Las compuertas de la rampa volvieron a cerrarse. El piloto luminoso instalado dentro del cajón, alimentado con pilas, seguía encendido, aunque era invisible desde fuera, del mismo modo que los sonidos eran inaudibles. Pero el prisionero era, como su escolta informaría más tarde a Marek Gumienny, como un minino. «Ningún problema, señor».

A pesar de estar a mediados de febrero, tuvieron suerte con el tiempo. El cielo estaba despejado, pero el frío era glacial. En el helipuerto, junto a la cabaña, el gran Chinook de doble rotor aterrizó y abrió sus puertas traseras. Pero el cajón permaneció en su interior. Era más fácil desembarcar a los dos pasajeros directamente del cajón a la nieve.

Los dos hombres se estremecieron cuando se desmontó la pared trasera del cajón. El equipo de secuestro de Guantánamo había volado en el Hércules y en la parte delantera del Chinook. Aguardaban a que concluyera la última formalidad.

Se inmovilizaron las manos y los pies del prisionero antes de aflojar las correas. Luego se le indicó que se pusiera en pie y lo condujeron por la rampa, a rastras, hasta la nieve. Los diez componentes del personal residente formaron un semicírculo alrededor del prisionero y le apuntaron con sus armas.

Con una escolta tan férrea, apenas podían franquear las puertas; se condujo al comandante talibán por el helipuerto y por la cabaña hasta su nuevo habitáculo. En cuanto la puerta se cerró y dejó fuera el aire glacial, Izmat Jan dejó de temblar.

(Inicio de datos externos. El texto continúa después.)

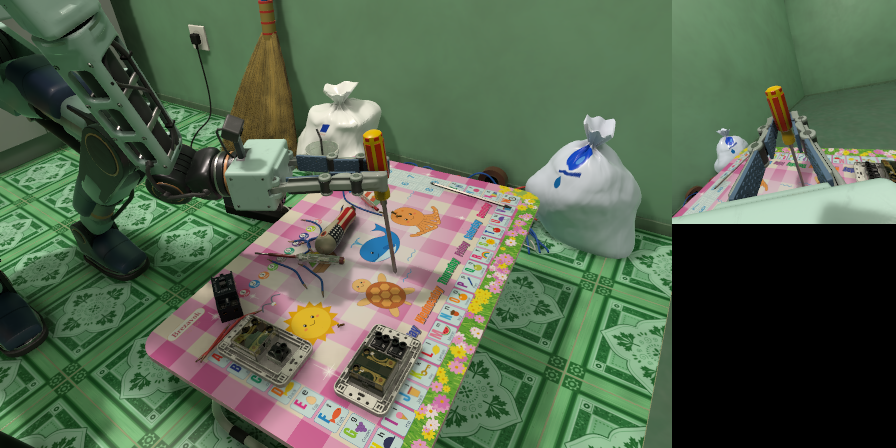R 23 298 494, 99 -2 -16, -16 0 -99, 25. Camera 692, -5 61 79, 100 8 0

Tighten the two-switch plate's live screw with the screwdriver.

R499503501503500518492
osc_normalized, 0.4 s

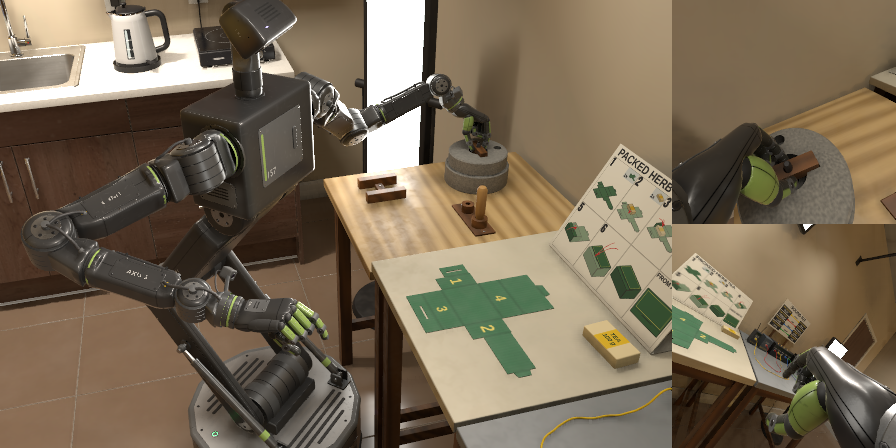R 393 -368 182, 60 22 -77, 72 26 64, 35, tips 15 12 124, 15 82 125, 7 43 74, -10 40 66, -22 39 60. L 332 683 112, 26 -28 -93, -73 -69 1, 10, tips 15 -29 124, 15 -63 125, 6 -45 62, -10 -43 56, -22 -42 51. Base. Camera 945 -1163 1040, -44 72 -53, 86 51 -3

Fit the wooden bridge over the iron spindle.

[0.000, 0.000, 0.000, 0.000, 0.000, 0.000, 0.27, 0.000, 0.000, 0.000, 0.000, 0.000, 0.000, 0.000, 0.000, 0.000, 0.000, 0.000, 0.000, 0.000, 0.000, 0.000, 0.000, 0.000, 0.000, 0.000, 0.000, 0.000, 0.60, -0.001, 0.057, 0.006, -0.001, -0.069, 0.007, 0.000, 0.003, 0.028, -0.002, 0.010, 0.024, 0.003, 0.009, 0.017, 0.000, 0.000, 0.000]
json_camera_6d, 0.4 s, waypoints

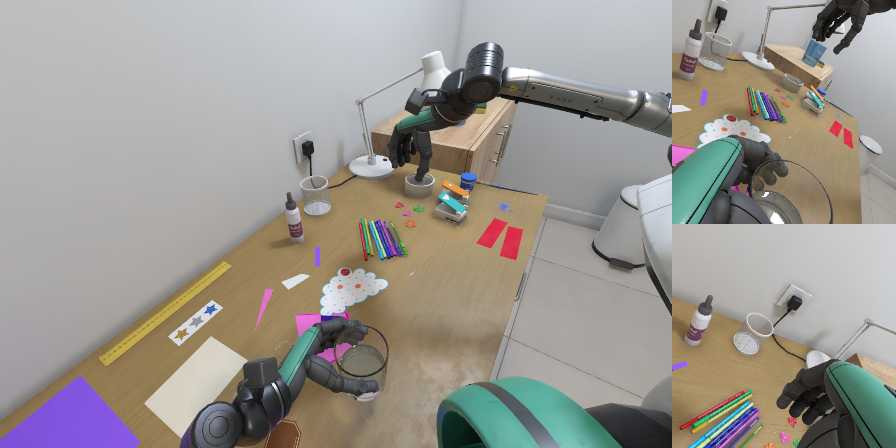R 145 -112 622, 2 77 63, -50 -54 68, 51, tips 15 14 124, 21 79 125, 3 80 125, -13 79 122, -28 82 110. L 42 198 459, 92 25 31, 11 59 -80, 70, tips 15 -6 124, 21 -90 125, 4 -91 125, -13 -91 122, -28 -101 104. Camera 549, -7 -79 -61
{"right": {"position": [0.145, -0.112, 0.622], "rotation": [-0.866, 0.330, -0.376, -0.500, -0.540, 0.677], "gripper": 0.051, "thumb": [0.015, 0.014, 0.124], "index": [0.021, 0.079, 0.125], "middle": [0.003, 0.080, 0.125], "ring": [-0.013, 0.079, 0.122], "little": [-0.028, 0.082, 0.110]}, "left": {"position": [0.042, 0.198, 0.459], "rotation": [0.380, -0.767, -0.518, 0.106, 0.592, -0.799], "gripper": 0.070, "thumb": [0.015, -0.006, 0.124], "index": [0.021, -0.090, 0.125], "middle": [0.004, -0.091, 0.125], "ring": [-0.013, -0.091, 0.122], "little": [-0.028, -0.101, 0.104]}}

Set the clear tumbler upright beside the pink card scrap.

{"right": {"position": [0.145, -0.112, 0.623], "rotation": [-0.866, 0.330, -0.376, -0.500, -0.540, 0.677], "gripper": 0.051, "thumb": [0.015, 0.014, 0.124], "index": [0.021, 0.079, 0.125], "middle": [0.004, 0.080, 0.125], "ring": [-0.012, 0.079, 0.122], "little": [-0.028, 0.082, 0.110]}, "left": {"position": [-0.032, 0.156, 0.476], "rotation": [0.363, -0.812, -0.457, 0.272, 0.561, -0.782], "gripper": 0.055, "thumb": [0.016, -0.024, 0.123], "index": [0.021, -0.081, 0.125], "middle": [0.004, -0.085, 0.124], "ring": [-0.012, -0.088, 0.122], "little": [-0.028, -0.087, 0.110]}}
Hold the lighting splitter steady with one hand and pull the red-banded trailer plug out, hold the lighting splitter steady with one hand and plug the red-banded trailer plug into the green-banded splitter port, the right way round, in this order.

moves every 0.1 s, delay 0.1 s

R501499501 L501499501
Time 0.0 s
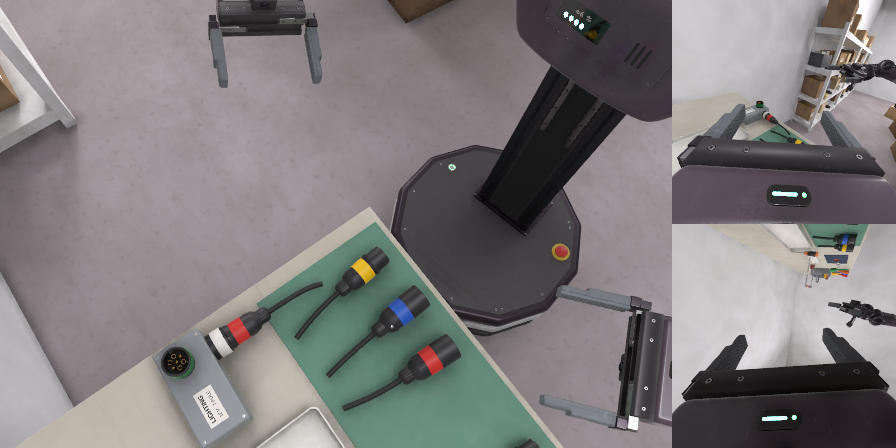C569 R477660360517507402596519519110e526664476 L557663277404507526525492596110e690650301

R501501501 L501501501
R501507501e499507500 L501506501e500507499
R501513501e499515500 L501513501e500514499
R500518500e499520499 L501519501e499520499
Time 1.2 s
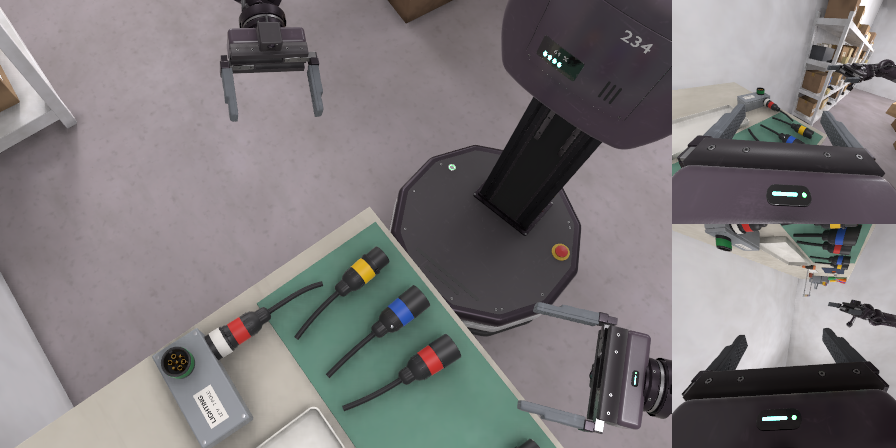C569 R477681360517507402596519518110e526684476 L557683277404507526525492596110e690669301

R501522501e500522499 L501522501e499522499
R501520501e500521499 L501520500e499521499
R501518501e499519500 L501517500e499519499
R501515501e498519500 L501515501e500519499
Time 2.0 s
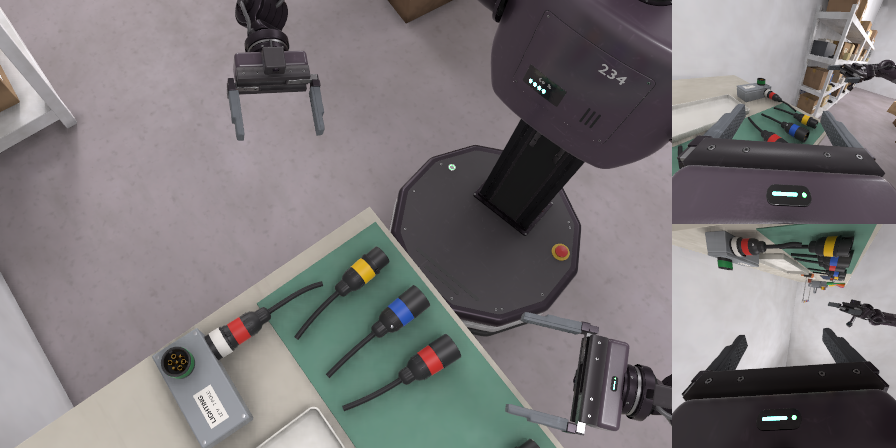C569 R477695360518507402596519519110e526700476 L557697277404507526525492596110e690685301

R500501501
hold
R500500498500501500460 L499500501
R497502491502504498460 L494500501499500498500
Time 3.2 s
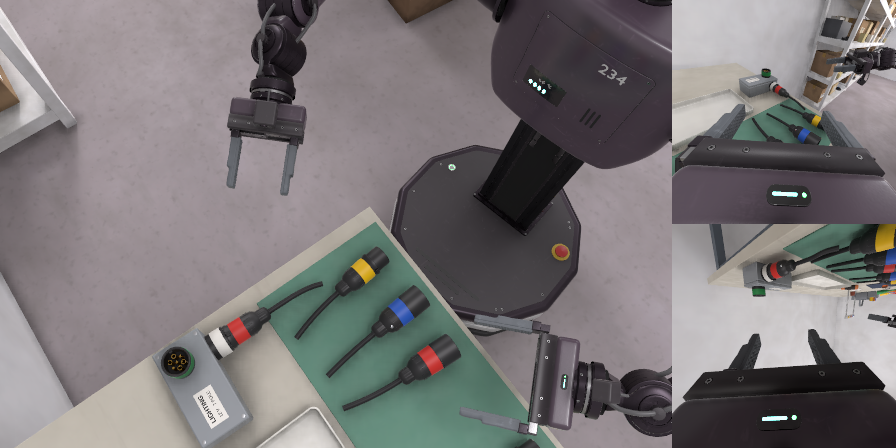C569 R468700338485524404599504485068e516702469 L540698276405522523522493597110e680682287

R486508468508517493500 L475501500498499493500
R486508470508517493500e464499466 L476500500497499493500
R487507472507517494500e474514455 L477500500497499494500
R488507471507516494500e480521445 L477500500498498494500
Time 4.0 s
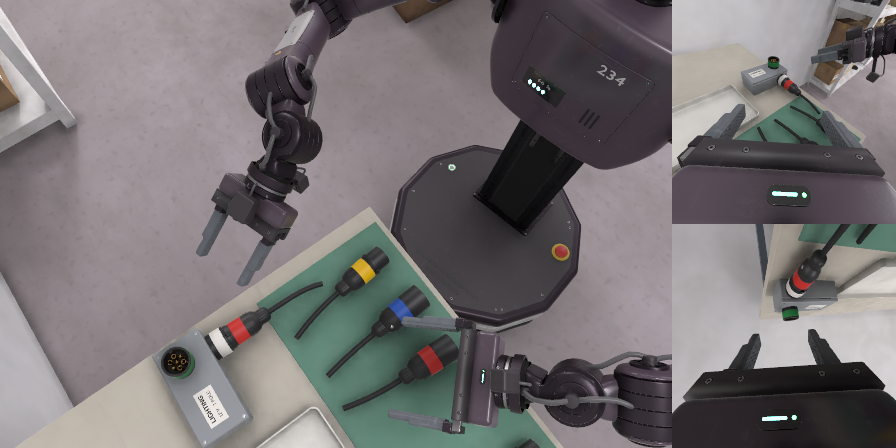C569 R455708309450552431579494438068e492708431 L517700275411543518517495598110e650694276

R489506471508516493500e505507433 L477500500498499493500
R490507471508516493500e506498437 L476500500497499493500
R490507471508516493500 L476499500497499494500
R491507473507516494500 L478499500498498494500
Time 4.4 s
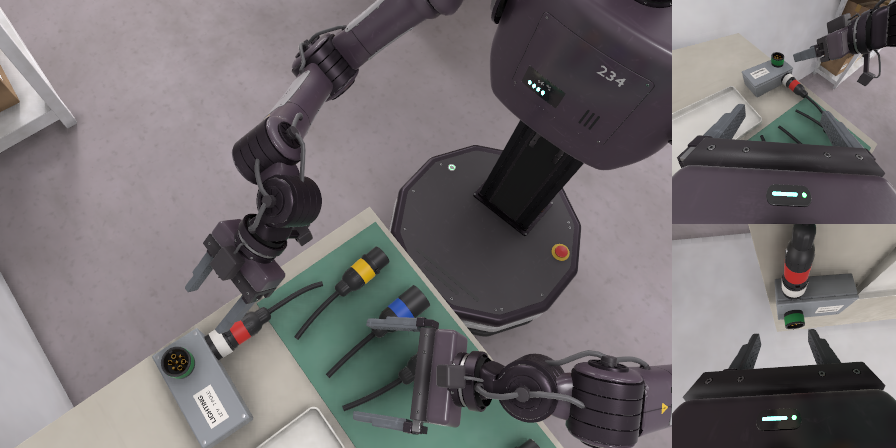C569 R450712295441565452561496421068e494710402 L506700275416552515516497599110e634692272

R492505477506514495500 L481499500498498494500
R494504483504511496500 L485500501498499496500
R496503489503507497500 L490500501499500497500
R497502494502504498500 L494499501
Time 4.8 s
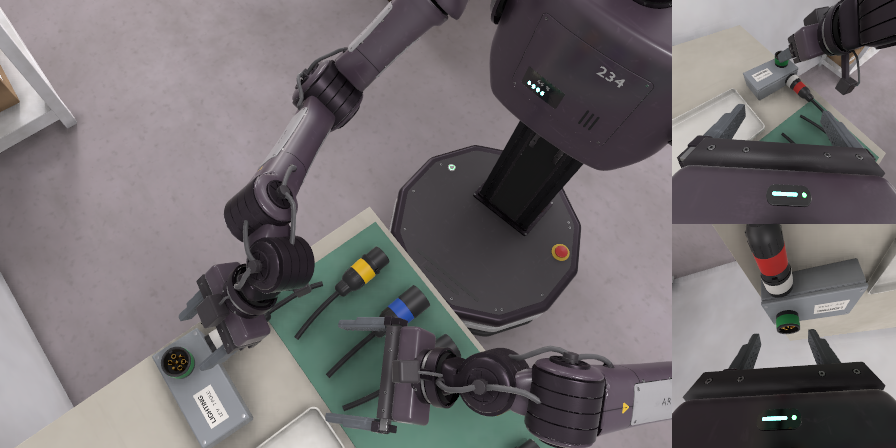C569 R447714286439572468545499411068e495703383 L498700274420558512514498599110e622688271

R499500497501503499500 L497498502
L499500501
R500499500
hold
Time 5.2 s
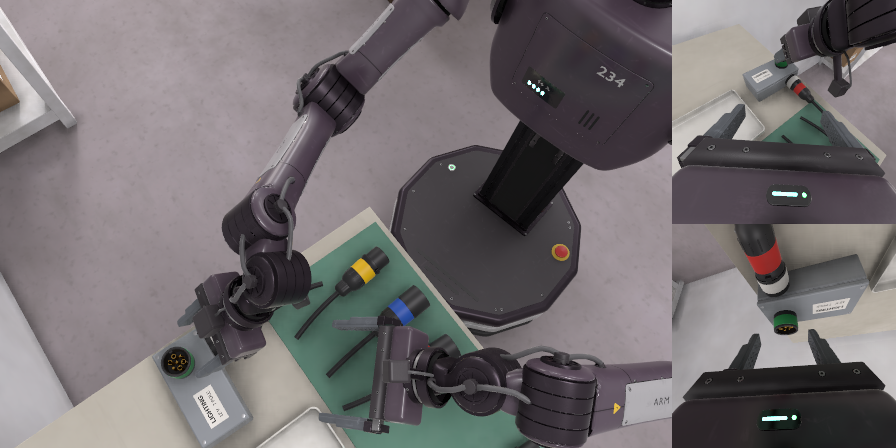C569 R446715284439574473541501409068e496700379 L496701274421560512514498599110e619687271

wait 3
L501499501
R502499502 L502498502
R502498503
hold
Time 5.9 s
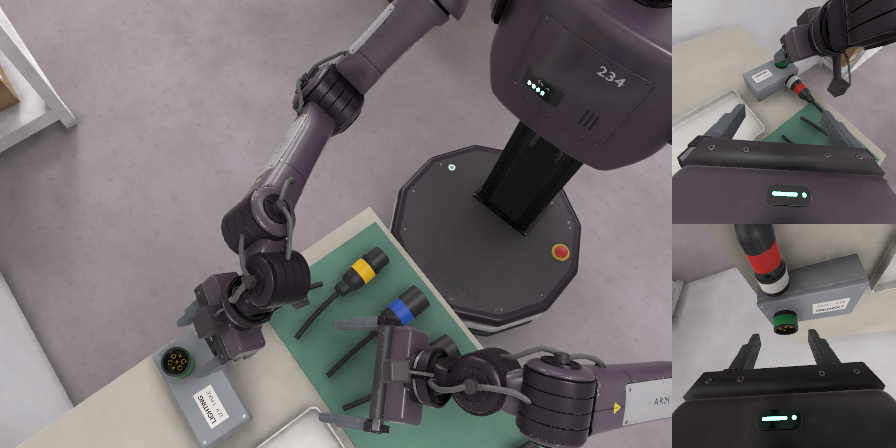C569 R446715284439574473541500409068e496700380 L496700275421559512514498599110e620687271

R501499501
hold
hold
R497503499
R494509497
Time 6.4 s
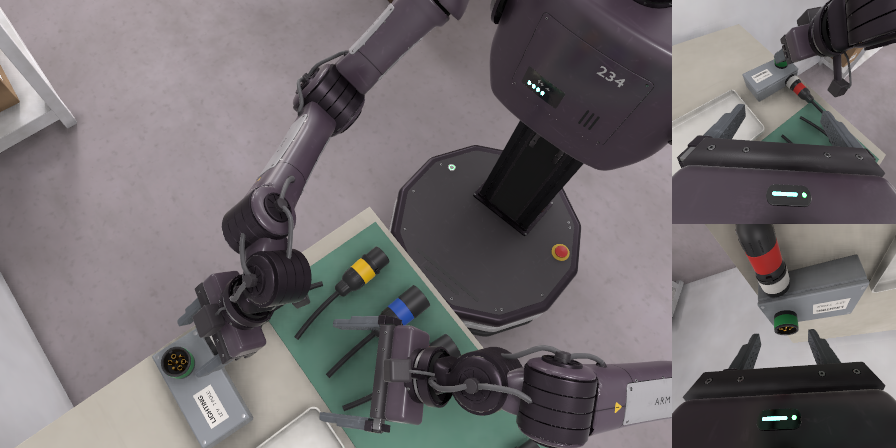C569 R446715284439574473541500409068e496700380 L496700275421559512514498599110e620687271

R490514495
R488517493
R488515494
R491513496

Seis guardias se apostaron a su alrededor en la amplia celda y finalmente le quitaron las esposas y los grilletes. Retrocedieron sin volverse y salieron; la puerta se cerró con un ruido sordo. Izmat miró a su alrededor. Aquella celda era mejor, pero seguía siendo una celda. Recordó la sala del juicio. El coronel le había dicho que regresaría a Afganistán. Habían vuelto a mentir.

El sol abrasaba ya el paisaje cubano a media mañana cuando otro Hércules tomó tierra. Este también estaba habilitado para vuelos de larga distancia, pero, a diferencia del Talon, no iba armado hasta los dientes y no pertenecía a las Fuerzas Especiales. Procedía del MATS, la división de transporte de las Fuerzas Aéreas. Su misión era transportar a un único pasajero por todo el globo.

La puerta de la celda se abrió.

—Prisionero Jan, póngase en pie. De cara a la pared. Firme.

El cinturón le quedaba a la altura del diafragma; de él partían cadenas unidas a los grilletes y otras a las esposas que le inmovilizaban las manos al frente, contra la cintura. Aquella posición le permitía caminar arrastrando los pies, pero eso era todo.

Recorrió, acompañado por seis guardias armados, la breve distancia que los separaba del final del edificio. La furgoneta de alta seguridad disponía de peldaños en la parte trasera, una pantalla hecha con malla metálica que separaba a los prisioneros del conductor, y cristales tintados.

El prisionero salió al aeródromo siguiendo órdenes, y la cegadora luz del sol lo deslumbró.

Sacudió su greñuda cabeza y pareció desconcertado. A medida que sus ojos se iban adaptando a la intensa luminosidad, miró a su alrededor y vio el Hércules y a un grupo de agentes estadounidenses que mantenían la mirada clavada en él. Uno de ellos avanzó unos pasos e hizo una seña.

El prisionero lo siguió dócilmente por el abrasador asfalto. Pese a estar encadenado, seis gorilas armados lo rodeaban en todas direcciones. Él se volvió para echar un último vistazo al lugar que lo había albergado durante cinco desgraciados años. Luego subió renqueante al casco del avión.

En una sala situada bajo el departamento de operaciones de la torre de control, dos hombres observaban de pie la operación de traslado.

—Ahí va tu hombre —dijo Marek Gumienny.

—Si llegan a descubrir quién es —comentó Steve Hill—, que Alá se apiade de él.